Défi lancé, pari tenu… au moins le temps d’une manifestation, d’un aller simple Bastille-Nation, sur ce trajet traditionnel dont les pavés, plus encore qu’usés, doivent être blasés à force d’être foulés aux pieds comme de vulgaires promesses électorales. Le risque, calculé, était mince. La preuve est faite que ce qu’il reste du Parti communiste sait toujours mobiliser ce qu’il lui reste de militants et de clients, et que la politique d’austérité menée, sinon assumée, par un gouvernement supposé socialiste, avec son cortège de faillites, de licenciements, de récession, de chômage, sème l’angoisse et le malheur et récolte la révolte et le désespoir. Et après ? Que reste-t-il de la journée fondatrice de temps nouveaux annoncée par le Pasionario de la plèbe, une fois les micros débranchés, les banderoles roulées et le tribun redescendu de sa tribune ?

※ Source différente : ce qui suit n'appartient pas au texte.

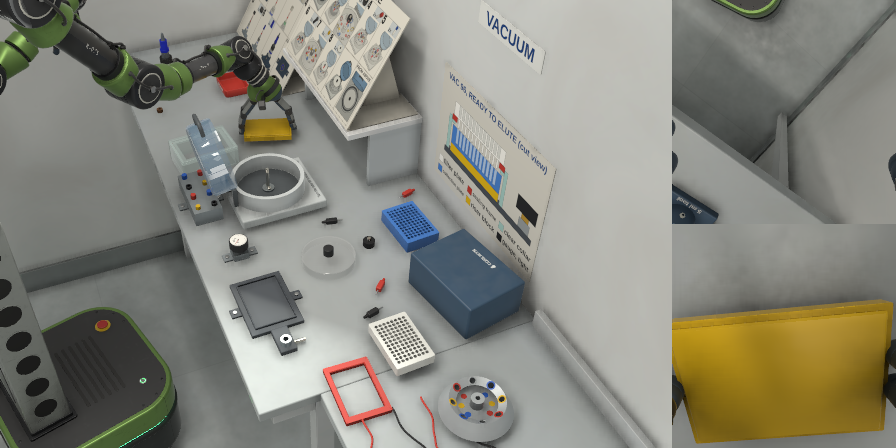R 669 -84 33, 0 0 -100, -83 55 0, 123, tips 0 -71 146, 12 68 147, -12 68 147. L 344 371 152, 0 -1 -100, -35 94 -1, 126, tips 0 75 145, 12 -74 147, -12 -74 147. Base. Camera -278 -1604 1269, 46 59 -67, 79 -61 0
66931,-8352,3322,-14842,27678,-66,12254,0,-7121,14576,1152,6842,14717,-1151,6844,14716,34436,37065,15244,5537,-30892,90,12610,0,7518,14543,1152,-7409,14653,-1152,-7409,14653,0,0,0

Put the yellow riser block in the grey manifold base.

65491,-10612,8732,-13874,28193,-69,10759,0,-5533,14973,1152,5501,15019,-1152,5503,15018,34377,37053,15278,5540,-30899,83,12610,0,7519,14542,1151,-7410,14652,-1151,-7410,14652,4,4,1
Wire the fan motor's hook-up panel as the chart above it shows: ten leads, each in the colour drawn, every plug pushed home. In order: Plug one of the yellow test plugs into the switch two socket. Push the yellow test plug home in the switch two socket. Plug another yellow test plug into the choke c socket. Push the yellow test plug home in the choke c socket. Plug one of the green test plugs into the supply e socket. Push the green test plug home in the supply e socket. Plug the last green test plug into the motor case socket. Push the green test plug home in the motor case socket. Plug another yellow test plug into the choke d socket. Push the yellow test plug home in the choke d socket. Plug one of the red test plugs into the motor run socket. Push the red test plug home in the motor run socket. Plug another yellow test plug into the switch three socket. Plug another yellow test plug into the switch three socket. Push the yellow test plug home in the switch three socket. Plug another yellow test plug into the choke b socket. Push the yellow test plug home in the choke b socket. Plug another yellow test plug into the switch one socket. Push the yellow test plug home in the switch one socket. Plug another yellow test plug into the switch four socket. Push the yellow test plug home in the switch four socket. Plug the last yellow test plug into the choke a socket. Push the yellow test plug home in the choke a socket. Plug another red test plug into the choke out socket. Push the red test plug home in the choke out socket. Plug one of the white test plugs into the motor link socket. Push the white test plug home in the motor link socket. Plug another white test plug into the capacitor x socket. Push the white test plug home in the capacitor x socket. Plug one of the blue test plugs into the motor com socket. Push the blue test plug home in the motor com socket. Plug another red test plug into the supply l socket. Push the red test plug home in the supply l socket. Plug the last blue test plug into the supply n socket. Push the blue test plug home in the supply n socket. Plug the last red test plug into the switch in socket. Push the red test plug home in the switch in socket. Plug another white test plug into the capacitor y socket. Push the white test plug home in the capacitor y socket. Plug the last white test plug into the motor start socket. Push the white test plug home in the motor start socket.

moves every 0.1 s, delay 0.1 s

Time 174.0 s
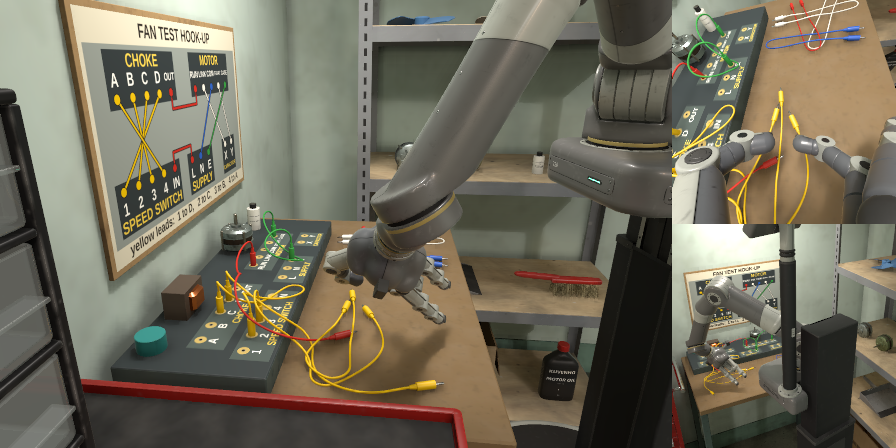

Jean-Luc Mélenchon est assurément un homme intelligent, éloquent, sincère et plutôt sympathique à l’état naturel, qui n’est malheureusement pas son état habituel, en public. Il pense beaucoup de choses justes sur les postures et les impostures de la gauche de gouvernement, sur ses trahisons, sur ses reniements, sur la sujétion de la social-démocratie à la finance, la soumission de la France à Bruxelles et la capitulation de ses dirigeants devant le capitalisme international. Mais il ne les dit pas, il les crie, il les clame, il les vocifère. Il s’est lui-même disqualifié et se disqualifie chaque jour davantage par son sectarisme, sa grossièreté, son archaïsme et, en prime, son narcissisme. Ce n’est pas un hasard s’il n’a réussi à se qualifier pour le second tour ni lors de la présidentielle ni lors de la législative partielle de Hénin-Beaumont, alors que la conjoncture actuelle est un rêve pour démagogues et si, depuis plus d’un an, sa cote plafonne à 11 %. L’ancien militant socialiste qui, si longtemps, s’était tenu bien sage sur les bancs de l’école successivement dirigée par François Mitterrand et Lionel Jospin, confond visiblement liberté et licence, combativité et agressivité, grands ancêtres et grandes gueules, révolution et one man show. Ses errances, ses références et ses outrances ont achevé ces derniers temps de le discréditer.
À gauche même, beaucoup ont du mal à admettre qu’un homme de gauche invite, et sur quel ton, le peuple de gauche à se soulever contre un gouvernement de gauche. De quel manuel poussiéreux ou de quel vieux rêve d’enfant sort-il ses appels à l’insurrection, à la réunion d’une Assemblée constituante, au referendum révocatoire ? Refaire 1789, et bien sûr 1793 ? N’aurait-il pas lu quelque part que les tragédies de l’histoire se répètent en farce, pour souhaiter à ce point en devenir le farceur en chef ? Et quel chef serait-il donc, celui dont les modèles sont ce que la confrontation entre les plus généreuses utopies et la réalité du pouvoir a produit de pire, celui dont les idoles ont nom Robespierre, Staline, Pol Pot, Mao ou Fidel Castro ? Si l’homme au drapeau rouge entre les dents avait pris la peine de se retourner sur les 180.000 manifestants revendiqués par les organisateurs du défilé d’hier (la police ayant comme on sait renoncé à tout décompte) il aurait aisément constaté l’absence totale de la gauche du parti socialiste, qui vient de condamner ses excès de langage, l’absence quasi-totale des écologistes, exception faite du courant représenté par Mme Eva Joly, qui ne fait pas jurisprudence. Il aurait pu constater que nombre de ceux mêmes qui marchaient dans son sillage traînaient les pieds ou y allaient à reculons : les communistes n’ont aucune envie de rompre leurs alliances municipales avec le P.S. et de renouer avec le culte de la personnalité, le NPA récuse et l’homme et sa tactique, Lutte ouvrière tourne en ridicule ses ambitions matignonesques.
Qui m’aime me suive, disait Henri IV en coiffant son chapeau à panache blanc. Qui aime Jean-Luc Mélenchon, qui est prêt à le suivre ? À quoi sert de rassembler cent mille personnes, si l’on en a braqué contre soi quelques dizaines de millions ? On peut être isolé au milieu de la foule. Plus seul que Jean-Luc Mélenchon, il n’y a pas.